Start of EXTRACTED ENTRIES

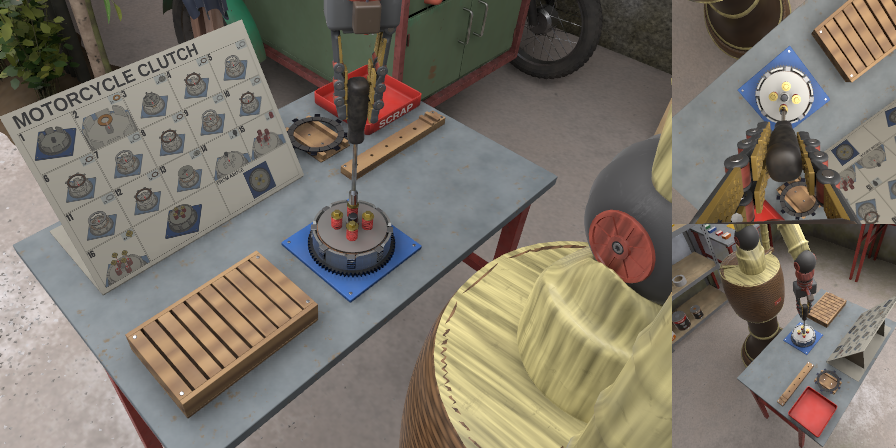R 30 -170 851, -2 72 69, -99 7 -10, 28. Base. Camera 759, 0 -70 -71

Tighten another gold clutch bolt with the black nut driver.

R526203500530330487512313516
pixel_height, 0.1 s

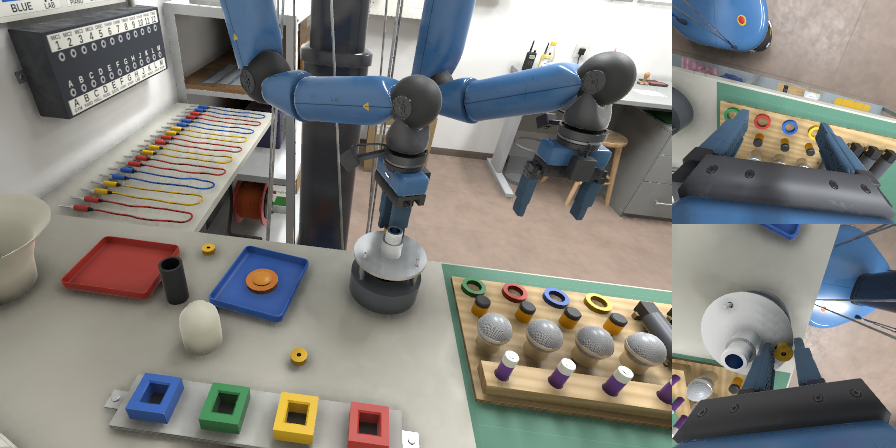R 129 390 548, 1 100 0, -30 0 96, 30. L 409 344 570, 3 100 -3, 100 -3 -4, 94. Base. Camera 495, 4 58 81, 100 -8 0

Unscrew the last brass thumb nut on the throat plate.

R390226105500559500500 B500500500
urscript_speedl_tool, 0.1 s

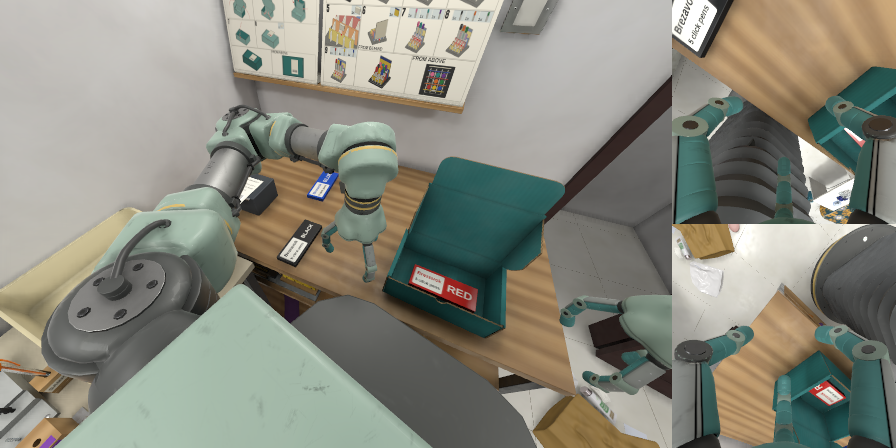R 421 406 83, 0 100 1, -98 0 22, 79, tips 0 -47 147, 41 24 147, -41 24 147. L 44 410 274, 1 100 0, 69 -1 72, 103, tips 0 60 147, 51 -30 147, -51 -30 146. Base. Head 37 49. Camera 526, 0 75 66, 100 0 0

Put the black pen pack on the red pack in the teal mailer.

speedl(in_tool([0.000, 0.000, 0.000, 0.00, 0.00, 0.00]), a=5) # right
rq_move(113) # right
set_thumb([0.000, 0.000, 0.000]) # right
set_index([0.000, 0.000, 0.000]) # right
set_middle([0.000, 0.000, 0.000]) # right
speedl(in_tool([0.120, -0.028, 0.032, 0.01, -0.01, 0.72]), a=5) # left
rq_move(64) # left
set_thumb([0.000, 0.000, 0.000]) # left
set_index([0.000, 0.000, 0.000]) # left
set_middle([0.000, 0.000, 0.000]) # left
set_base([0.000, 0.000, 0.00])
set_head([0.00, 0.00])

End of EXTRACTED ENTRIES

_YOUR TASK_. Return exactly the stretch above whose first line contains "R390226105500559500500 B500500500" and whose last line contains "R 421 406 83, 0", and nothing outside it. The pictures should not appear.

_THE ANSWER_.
R390226105500559500500 B500500500
urscript_speedl_tool, 0.1 s

R 421 406 83, 0 100 1, -98 0 22, 79, tips 0 -47 147, 41 24 147, -41 24 147. L 44 410 274, 1 100 0, 69 -1 72, 103, tips 0 60 147, 51 -30 147, -51 -30 146. Base. Head 37 49. Camera 526, 0 75 66, 100 0 0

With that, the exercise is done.